Providers

Swival supports LM Studio for local inference, HuggingFace Inference API for hosted inference, and OpenRouter for multi-provider access through a single API. All provider calls are normalized through LiteLLM, so the runtime loop stays consistent while credential and model routing change per provider.

LM Studio

LM Studio is the default provider and usually requires no flags when the local server is already running with a loaded model.

At startup, Swival calls http://127.0.0.1:1234/api/v1/models unless you override --base-url. It looks for the first model entry with type: "llm" and a non-empty loaded_instances array, then extracts the model identifier and current context length from that payload. If no loaded model is found, Swival exits and asks you to load a model or pass --model explicitly.

If LM Studio is running on another host or port, set --base-url.

swival --base-url http://192.168.1.100:1234 "task"

If you want to bypass auto-discovery, pass --model.
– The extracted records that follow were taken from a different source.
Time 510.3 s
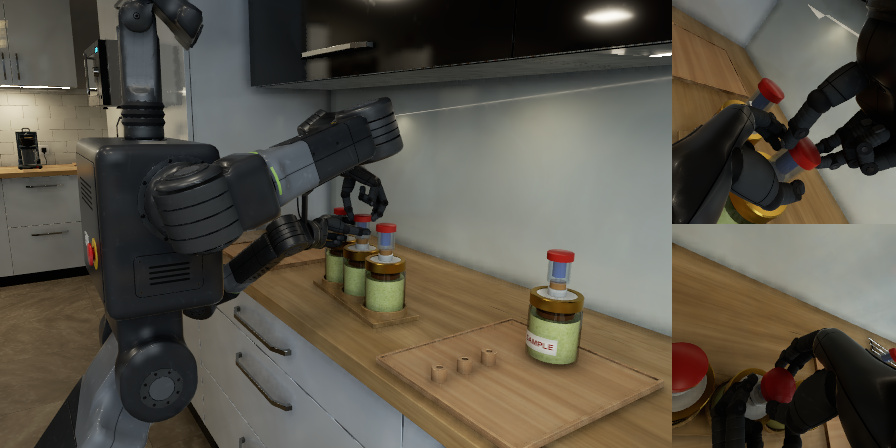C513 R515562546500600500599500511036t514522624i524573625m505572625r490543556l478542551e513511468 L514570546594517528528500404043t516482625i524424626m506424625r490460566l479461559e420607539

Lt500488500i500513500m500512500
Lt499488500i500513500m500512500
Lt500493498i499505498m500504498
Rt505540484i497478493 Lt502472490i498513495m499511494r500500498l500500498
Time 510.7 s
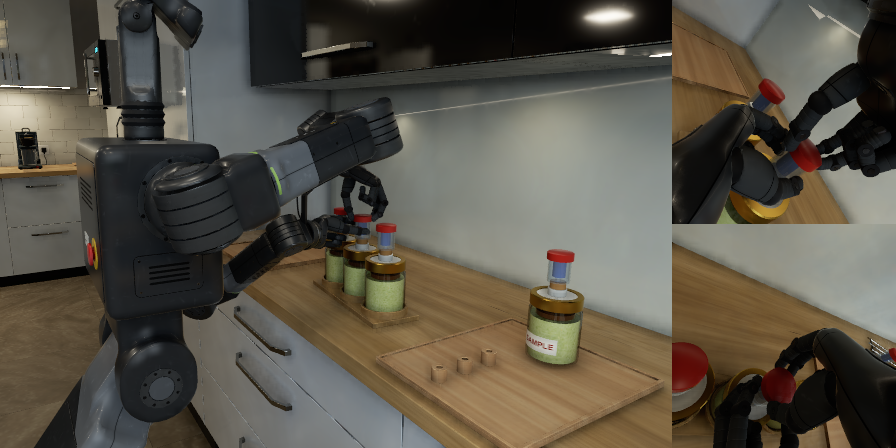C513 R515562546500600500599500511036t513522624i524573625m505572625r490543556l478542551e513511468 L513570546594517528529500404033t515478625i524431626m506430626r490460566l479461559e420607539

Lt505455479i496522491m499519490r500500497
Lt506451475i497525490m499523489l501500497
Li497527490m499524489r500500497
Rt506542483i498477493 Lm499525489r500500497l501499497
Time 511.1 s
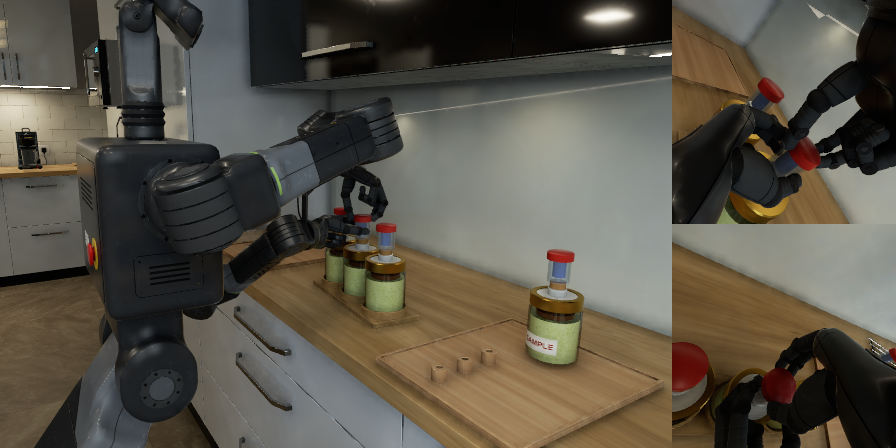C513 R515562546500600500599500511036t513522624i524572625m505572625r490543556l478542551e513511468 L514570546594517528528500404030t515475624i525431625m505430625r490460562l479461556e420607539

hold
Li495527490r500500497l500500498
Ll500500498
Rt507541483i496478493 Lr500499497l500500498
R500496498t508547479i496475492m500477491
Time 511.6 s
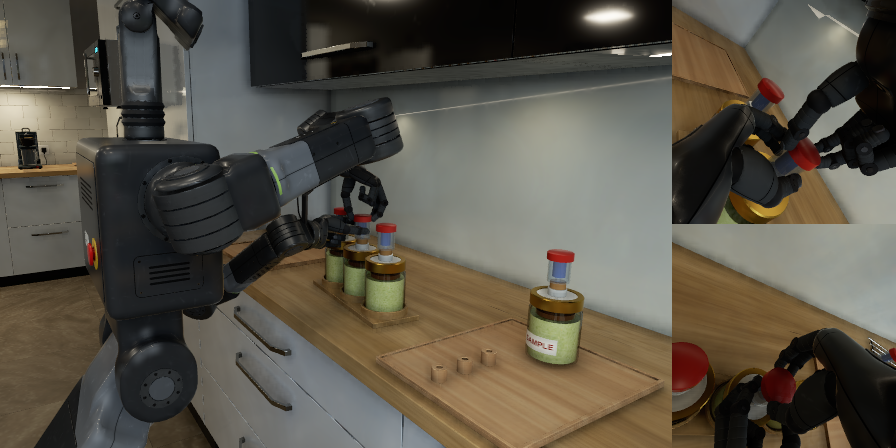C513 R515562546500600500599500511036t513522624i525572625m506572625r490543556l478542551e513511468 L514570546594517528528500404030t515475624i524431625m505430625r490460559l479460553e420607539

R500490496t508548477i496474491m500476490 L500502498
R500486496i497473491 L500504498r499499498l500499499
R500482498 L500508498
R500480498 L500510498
swival --model "qwen3-coder-next" "task"

If you pass --max-context-tokens, Swival may reload the model through LM Studio's /api/v1/models/load endpoint.

swival --max-context-tokens 131072 "task"

If the requested value already matches the loaded context length, no reload happens. When a reload is required, it can take noticeable time depending on model size and hardware.

Internally, LM Studio calls are routed through LiteLLM as an OpenAI-compatible endpoint. Swival sends the model as openai/<model_id>, sets api_base to <base_url>/v1, and uses the placeholder API key lm-studio.

HuggingFace Inference API

For HuggingFace, --model is required and must be in org/model format. Authentication comes from HF_TOKEN by default or --api-key if you pass one explicitly.

export HF_TOKEN=hf_your_token_here
swival --provider huggingface --model zai-org/GLM-5 "task"

Serverless HuggingFace endpoints often expose smaller context windows than local deployments, so long multi-turn coding sessions can hit context pressure sooner.

For dedicated endpoints, keep the same model identifier and pass your endpoint URL and key.

swival --provider huggingface \
    --model zai-org/GLM-5 \
    --base-url https://xyz.endpoints.huggingface.cloud \
    --api-key hf_your_key \
    "task"

Internally, Swival normalizes the model to huggingface/<model_id> for LiteLLM and strips an existing huggingface/ prefix if you already included it. If --base-url is set, it is forwarded as api_base. Dedicated endpoints usually let you use the full deployed model context window rather than tighter serverless limits.

OpenRouter

For OpenRouter, --model is required and authentication comes from OPENROUTER_API_KEY or --api-key.

export OPENROUTER_API_KEY=sk_or_your_token_here
swival --provider openrouter --model openrouter/free "task"

If you use an OpenRouter-compatible custom endpoint, set --base-url.

swival --provider openrouter \
    --model openrouter/free \
    --base-url https://custom.openrouter.endpoint \
    --api-key sk_or_key \
    "task"

OpenRouter models vary widely in context limits, so you should set --max-context-tokens to match the model you chose.

swival --provider openrouter --model openrouter/free \
    --max-context-tokens 131072 "task"

Internally, Swival normalizes OpenRouter models to LiteLLM's openrouter/... format. If you already pass a fully prefixed value like openrouter/openrouter/free, Swival keeps it stable instead of adding another prefix.

Adding More Providers Later

Because API calls are already abstracted behind LiteLLM, adding a provider is mostly a matter of argument validation, model normalization, and credential wiring. The provider-specific branch in call_llm() is intentionally compact so new providers can be added without changing the rest of the agent loop. In practice, each provider branch is only about ten lines of routing logic.